How to Become a Christian
I stand before a class of boys, holding on a leaf an ugly-looking creature, and ask them, “What is this?”
“A caterpillar.”
“Are you certain it is not a butterfly?”
“It is nothing like a butterfly,” they answer. “It is a caterpillar.”
I put this ugly-looking worm into a showcase. Later, holding something before the boys, I ask, “What is this?”
“It is a chrysalis,” they reply.
“What is a chrysalis?”
“It is the shell made by the caterpillar.”
I place the chrysalis back into the showcase. A few days later, standing before the boys and again holding an object up to view, I ask, “Who can tell what this is?”

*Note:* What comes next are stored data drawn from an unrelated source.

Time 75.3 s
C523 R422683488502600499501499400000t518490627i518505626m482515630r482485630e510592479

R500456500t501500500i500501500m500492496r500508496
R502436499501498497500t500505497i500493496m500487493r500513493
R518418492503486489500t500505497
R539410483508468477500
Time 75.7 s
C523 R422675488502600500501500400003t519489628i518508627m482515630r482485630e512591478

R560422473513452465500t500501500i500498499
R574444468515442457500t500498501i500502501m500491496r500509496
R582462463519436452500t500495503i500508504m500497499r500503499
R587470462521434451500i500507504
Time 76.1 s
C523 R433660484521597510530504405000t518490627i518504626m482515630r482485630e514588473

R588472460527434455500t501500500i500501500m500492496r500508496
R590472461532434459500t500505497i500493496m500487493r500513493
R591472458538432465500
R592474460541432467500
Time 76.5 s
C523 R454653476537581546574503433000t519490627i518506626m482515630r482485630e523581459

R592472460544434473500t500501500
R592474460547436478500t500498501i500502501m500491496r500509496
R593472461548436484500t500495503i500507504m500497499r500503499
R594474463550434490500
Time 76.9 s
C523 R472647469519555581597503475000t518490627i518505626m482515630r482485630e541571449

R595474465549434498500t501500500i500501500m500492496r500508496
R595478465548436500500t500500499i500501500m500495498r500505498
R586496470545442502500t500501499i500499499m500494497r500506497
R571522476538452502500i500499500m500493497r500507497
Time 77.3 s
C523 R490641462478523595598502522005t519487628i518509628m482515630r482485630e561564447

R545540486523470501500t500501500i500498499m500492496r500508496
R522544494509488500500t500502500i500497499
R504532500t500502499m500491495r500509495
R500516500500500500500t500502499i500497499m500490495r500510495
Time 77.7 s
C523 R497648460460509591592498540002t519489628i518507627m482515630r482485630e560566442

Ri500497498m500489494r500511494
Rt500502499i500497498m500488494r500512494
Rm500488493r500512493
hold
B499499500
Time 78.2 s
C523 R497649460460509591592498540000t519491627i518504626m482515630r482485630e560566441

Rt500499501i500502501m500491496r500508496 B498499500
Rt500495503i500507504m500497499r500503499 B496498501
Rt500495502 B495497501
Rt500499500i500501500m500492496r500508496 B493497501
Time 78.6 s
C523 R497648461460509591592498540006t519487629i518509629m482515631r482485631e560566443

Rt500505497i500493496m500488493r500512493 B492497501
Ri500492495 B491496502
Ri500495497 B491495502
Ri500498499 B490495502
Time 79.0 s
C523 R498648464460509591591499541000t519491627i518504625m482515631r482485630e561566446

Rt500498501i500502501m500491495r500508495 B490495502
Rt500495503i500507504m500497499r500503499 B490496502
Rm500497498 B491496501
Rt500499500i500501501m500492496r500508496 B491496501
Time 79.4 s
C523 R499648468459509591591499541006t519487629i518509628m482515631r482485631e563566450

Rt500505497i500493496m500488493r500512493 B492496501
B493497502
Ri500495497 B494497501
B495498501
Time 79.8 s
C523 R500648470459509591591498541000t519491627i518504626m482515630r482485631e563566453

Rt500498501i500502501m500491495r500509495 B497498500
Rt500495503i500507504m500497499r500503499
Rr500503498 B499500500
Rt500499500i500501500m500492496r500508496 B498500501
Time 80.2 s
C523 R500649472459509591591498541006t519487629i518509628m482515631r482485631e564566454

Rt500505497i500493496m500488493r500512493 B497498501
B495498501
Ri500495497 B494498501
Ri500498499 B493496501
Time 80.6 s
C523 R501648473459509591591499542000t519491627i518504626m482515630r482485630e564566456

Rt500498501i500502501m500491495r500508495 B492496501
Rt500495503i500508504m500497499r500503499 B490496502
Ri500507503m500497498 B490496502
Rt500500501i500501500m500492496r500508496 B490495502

They answer in a breath, “That is a butterfly.”
“Are you certain,” I question, “that it is not a caterpillar?”
“Certainly it is not a caterpillar. It is a butterfly.” The boys know that a caterpillar is not a butterfly and also that a butterfly is not a caterpillar.
“But, you said awhile ago that it was a caterpillar; now you say it is not one. This is a mystery. Who can explain it?”
One bright boy holds up his hand. “It was a caterpillar, but it died to its old life. It was in that chrysalis tomb like a dead thing. The old caterpillar life passed away, and a new life came forth. A butterfly life. This butterfly is a new creature with a new life. All its habits, all its manner of life are entirely new.”
The boy is right. He has told the story, too, of how the sinner becomes a Christian. He must die to the old life of sin. Out of that death springs forth the Christian life. The Christian is a new creation. He is as distinct from the sinner as the butterfly is from the caterpillar.